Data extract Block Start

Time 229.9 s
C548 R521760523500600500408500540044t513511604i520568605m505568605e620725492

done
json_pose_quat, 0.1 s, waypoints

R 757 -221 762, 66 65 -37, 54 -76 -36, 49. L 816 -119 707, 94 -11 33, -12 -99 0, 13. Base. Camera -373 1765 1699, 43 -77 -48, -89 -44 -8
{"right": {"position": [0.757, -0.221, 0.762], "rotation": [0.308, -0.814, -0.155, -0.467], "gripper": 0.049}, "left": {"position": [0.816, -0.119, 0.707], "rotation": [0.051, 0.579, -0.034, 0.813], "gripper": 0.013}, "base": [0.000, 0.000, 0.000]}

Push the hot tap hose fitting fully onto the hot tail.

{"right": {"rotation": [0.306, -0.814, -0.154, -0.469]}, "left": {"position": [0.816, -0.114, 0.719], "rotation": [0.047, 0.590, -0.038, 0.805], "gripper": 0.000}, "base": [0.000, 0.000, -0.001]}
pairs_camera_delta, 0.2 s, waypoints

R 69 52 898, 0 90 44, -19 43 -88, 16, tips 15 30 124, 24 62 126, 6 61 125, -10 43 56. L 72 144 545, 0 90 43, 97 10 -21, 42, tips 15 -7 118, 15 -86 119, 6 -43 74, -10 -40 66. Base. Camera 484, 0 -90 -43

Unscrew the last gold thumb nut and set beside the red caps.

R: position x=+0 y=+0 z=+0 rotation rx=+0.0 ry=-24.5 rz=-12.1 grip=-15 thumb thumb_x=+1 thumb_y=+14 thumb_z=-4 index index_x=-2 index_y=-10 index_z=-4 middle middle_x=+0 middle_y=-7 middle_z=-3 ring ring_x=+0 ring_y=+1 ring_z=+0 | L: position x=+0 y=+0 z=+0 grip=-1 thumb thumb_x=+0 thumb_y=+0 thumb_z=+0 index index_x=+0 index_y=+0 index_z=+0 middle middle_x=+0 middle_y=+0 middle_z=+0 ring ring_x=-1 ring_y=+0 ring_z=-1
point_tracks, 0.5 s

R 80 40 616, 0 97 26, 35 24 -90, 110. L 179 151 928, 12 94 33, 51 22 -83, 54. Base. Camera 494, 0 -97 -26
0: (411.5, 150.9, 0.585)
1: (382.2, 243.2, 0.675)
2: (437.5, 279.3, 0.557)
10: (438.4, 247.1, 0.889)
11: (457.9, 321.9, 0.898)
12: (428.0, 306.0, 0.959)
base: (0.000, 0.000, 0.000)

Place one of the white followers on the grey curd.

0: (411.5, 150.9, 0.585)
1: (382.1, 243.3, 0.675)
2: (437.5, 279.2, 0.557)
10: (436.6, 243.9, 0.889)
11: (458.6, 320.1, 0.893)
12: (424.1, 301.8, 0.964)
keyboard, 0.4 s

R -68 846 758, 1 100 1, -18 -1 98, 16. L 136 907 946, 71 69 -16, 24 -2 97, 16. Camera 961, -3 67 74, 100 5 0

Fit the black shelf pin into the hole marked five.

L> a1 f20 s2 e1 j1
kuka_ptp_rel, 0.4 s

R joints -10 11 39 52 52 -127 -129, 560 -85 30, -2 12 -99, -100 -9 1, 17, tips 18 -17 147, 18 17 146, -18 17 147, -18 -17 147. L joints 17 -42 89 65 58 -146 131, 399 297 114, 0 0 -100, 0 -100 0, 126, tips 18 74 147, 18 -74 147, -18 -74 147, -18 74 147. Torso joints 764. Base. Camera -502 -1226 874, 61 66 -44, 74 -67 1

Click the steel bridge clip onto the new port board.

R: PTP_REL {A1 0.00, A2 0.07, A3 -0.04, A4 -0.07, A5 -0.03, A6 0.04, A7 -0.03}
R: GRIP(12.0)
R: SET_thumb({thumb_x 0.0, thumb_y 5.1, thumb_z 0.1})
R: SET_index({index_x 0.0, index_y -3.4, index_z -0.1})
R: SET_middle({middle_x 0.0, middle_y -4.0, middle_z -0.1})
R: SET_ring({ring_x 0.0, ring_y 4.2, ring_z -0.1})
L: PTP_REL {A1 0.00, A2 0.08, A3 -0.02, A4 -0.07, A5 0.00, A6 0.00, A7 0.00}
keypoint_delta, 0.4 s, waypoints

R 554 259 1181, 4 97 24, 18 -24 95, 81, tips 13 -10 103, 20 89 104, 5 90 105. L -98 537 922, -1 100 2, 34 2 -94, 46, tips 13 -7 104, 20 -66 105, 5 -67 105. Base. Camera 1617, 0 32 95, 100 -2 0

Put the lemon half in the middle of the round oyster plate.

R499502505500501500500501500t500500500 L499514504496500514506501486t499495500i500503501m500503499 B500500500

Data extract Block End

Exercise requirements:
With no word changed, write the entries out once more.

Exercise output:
Time 229.9 s
C548 R521760523500600500408500540044t513511604i520568605m505568605e620725492

done
json_pose_quat, 0.1 s, waypoints

R 757 -221 762, 66 65 -37, 54 -76 -36, 49. L 816 -119 707, 94 -11 33, -12 -99 0, 13. Base. Camera -373 1765 1699, 43 -77 -48, -89 -44 -8
{"right": {"position": [0.757, -0.221, 0.762], "rotation": [0.308, -0.814, -0.155, -0.467], "gripper": 0.049}, "left": {"position": [0.816, -0.119, 0.707], "rotation": [0.051, 0.579, -0.034, 0.813], "gripper": 0.013}, "base": [0.000, 0.000, 0.000]}

Push the hot tap hose fitting fully onto the hot tail.

{"right": {"rotation": [0.306, -0.814, -0.154, -0.469]}, "left": {"position": [0.816, -0.114, 0.719], "rotation": [0.047, 0.590, -0.038, 0.805], "gripper": 0.000}, "base": [0.000, 0.000, -0.001]}
pairs_camera_delta, 0.2 s, waypoints

R 69 52 898, 0 90 44, -19 43 -88, 16, tips 15 30 124, 24 62 126, 6 61 125, -10 43 56. L 72 144 545, 0 90 43, 97 10 -21, 42, tips 15 -7 118, 15 -86 119, 6 -43 74, -10 -40 66. Base. Camera 484, 0 -90 -43

Unscrew the last gold thumb nut and set beside the red caps.

R: position x=+0 y=+0 z=+0 rotation rx=+0.0 ry=-24.5 rz=-12.1 grip=-15 thumb thumb_x=+1 thumb_y=+14 thumb_z=-4 index index_x=-2 index_y=-10 index_z=-4 middle middle_x=+0 middle_y=-7 middle_z=-3 ring ring_x=+0 ring_y=+1 ring_z=+0 | L: position x=+0 y=+0 z=+0 grip=-1 thumb thumb_x=+0 thumb_y=+0 thumb_z=+0 index index_x=+0 index_y=+0 index_z=+0 middle middle_x=+0 middle_y=+0 middle_z=+0 ring ring_x=-1 ring_y=+0 ring_z=-1
point_tracks, 0.5 s

R 80 40 616, 0 97 26, 35 24 -90, 110. L 179 151 928, 12 94 33, 51 22 -83, 54. Base. Camera 494, 0 -97 -26
0: (411.5, 150.9, 0.585)
1: (382.2, 243.2, 0.675)
2: (437.5, 279.3, 0.557)
10: (438.4, 247.1, 0.889)
11: (457.9, 321.9, 0.898)
12: (428.0, 306.0, 0.959)
base: (0.000, 0.000, 0.000)

Place one of the white followers on the grey curd.

0: (411.5, 150.9, 0.585)
1: (382.1, 243.3, 0.675)
2: (437.5, 279.2, 0.557)
10: (436.6, 243.9, 0.889)
11: (458.6, 320.1, 0.893)
12: (424.1, 301.8, 0.964)
keyboard, 0.4 s

R -68 846 758, 1 100 1, -18 -1 98, 16. L 136 907 946, 71 69 -16, 24 -2 97, 16. Camera 961, -3 67 74, 100 5 0

Fit the black shelf pin into the hole marked five.

L> a1 f20 s2 e1 j1
kuka_ptp_rel, 0.4 s

R joints -10 11 39 52 52 -127 -129, 560 -85 30, -2 12 -99, -100 -9 1, 17, tips 18 -17 147, 18 17 146, -18 17 147, -18 -17 147. L joints 17 -42 89 65 58 -146 131, 399 297 114, 0 0 -100, 0 -100 0, 126, tips 18 74 147, 18 -74 147, -18 -74 147, -18 74 147. Torso joints 764. Base. Camera -502 -1226 874, 61 66 -44, 74 -67 1

Click the steel bridge clip onto the new port board.

R: PTP_REL {A1 0.00, A2 0.07, A3 -0.04, A4 -0.07, A5 -0.03, A6 0.04, A7 -0.03}
R: GRIP(12.0)
R: SET_thumb({thumb_x 0.0, thumb_y 5.1, thumb_z 0.1})
R: SET_index({index_x 0.0, index_y -3.4, index_z -0.1})
R: SET_middle({middle_x 0.0, middle_y -4.0, middle_z -0.1})
R: SET_ring({ring_x 0.0, ring_y 4.2, ring_z -0.1})
L: PTP_REL {A1 0.00, A2 0.08, A3 -0.02, A4 -0.07, A5 0.00, A6 0.00, A7 0.00}
keypoint_delta, 0.4 s, waypoints

R 554 259 1181, 4 97 24, 18 -24 95, 81, tips 13 -10 103, 20 89 104, 5 90 105. L -98 537 922, -1 100 2, 34 2 -94, 46, tips 13 -7 104, 20 -66 105, 5 -67 105. Base. Camera 1617, 0 32 95, 100 -2 0

Put the lemon half in the middle of the round oyster plate.

R499502505500501500500501500t500500500 L499514504496500514506501486t499495500i500503501m500503499 B500500500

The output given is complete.